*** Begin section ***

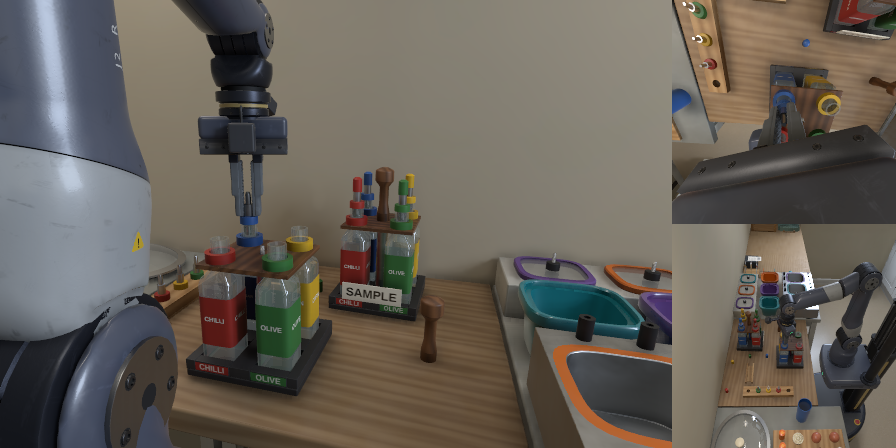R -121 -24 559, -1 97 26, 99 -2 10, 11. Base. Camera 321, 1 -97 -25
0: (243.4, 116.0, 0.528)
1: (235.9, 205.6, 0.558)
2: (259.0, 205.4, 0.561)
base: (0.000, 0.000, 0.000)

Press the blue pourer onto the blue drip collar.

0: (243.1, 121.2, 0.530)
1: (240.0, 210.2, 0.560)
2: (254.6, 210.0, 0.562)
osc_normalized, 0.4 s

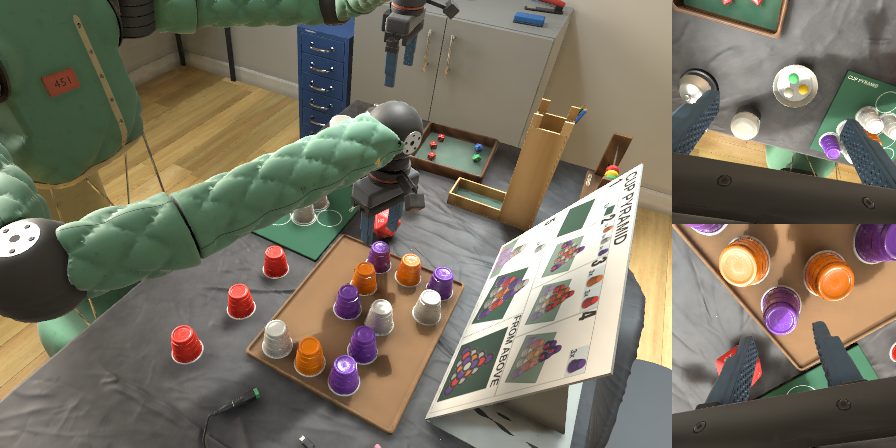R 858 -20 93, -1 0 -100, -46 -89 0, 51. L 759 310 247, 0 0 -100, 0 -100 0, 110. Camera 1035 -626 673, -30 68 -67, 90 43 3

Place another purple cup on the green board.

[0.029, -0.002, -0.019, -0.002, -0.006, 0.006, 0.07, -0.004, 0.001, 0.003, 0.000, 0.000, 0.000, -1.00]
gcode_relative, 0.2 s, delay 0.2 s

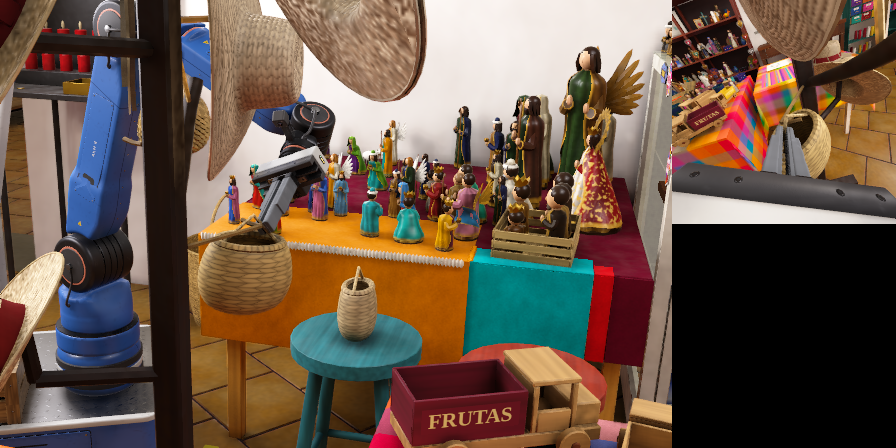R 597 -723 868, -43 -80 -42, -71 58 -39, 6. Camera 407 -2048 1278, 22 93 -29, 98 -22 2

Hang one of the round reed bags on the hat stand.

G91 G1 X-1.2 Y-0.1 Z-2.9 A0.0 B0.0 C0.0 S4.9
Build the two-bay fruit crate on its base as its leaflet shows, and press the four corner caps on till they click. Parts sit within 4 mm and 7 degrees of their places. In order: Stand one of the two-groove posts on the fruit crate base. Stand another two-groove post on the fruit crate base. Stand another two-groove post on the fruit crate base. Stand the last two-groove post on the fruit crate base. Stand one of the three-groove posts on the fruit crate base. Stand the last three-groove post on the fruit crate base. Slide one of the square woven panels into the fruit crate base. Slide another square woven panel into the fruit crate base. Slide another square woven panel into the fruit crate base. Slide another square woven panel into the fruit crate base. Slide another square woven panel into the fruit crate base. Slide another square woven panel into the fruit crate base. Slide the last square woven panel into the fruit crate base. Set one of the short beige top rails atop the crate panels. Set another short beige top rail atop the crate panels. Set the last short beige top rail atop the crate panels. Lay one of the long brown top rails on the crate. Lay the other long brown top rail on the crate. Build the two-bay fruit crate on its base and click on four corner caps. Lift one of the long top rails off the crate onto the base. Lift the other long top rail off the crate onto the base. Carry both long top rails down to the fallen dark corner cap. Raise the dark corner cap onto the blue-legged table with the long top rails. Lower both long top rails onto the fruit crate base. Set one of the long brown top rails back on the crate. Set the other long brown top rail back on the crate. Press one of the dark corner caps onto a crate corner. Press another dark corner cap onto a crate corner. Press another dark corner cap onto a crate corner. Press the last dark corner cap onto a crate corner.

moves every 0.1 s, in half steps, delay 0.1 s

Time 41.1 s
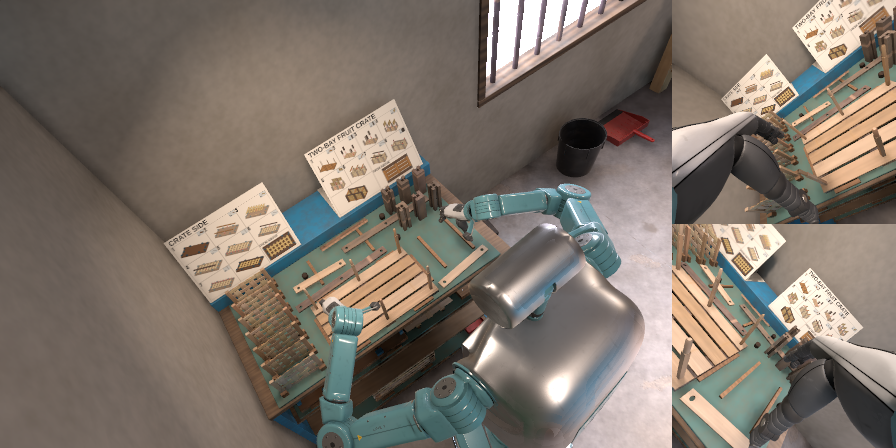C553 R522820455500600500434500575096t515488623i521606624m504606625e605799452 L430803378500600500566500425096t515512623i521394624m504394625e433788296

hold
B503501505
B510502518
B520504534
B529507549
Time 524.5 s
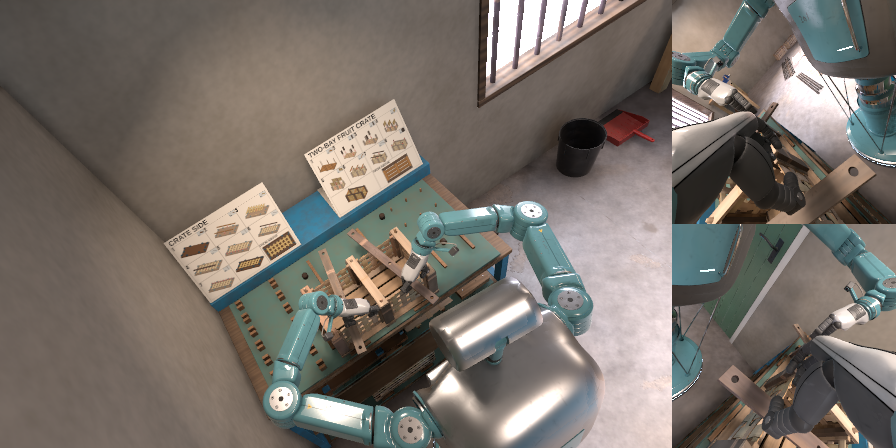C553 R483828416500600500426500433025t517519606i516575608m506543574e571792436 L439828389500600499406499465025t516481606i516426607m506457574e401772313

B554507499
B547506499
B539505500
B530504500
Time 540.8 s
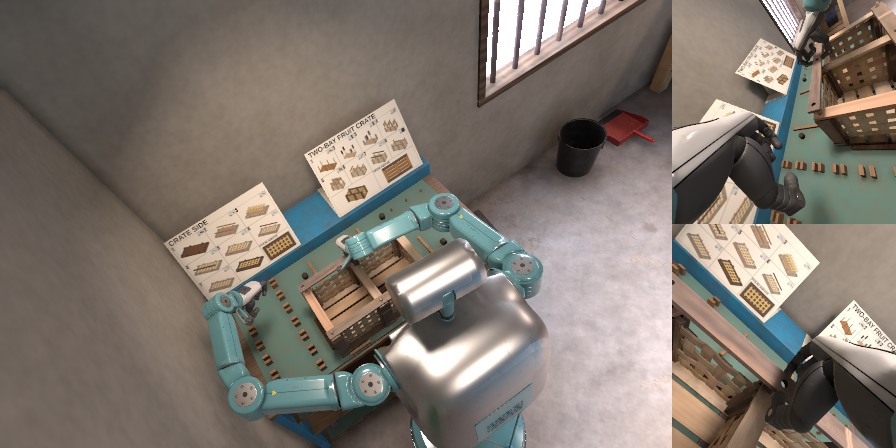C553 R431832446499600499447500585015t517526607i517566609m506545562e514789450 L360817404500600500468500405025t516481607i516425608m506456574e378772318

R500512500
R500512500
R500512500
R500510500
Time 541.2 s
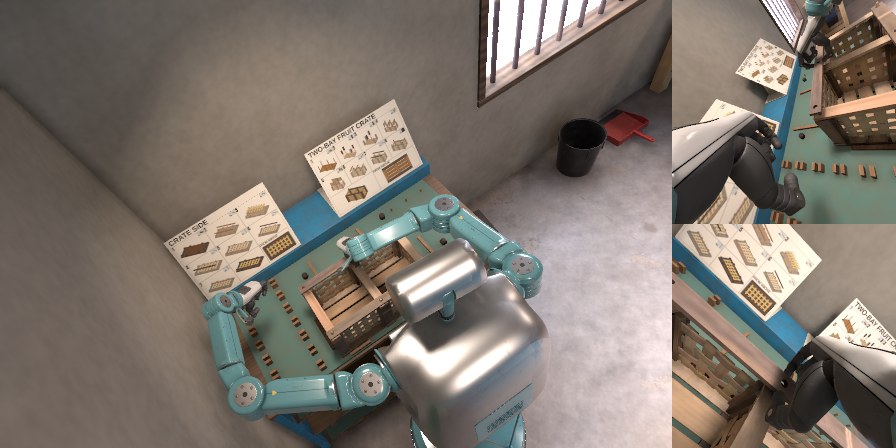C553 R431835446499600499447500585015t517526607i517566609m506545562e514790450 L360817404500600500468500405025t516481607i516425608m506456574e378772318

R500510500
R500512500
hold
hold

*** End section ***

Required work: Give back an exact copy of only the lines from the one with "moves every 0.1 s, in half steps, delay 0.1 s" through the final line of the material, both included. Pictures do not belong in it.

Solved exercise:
moves every 0.1 s, in half steps, delay 0.1 s

Time 41.1 s
C553 R522820455500600500434500575096t515488623i521606624m504606625e605799452 L430803378500600500566500425096t515512623i521394624m504394625e433788296

hold
B503501505
B510502518
B520504534
B529507549
Time 524.5 s
C553 R483828416500600500426500433025t517519606i516575608m506543574e571792436 L439828389500600499406499465025t516481606i516426607m506457574e401772313

B554507499
B547506499
B539505500
B530504500
Time 540.8 s
C553 R431832446499600499447500585015t517526607i517566609m506545562e514789450 L360817404500600500468500405025t516481607i516425608m506456574e378772318

R500512500
R500512500
R500512500
R500510500
Time 541.2 s
C553 R431835446499600499447500585015t517526607i517566609m506545562e514790450 L360817404500600500468500405025t516481607i516425608m506456574e378772318

R500510500
R500512500
hold
hold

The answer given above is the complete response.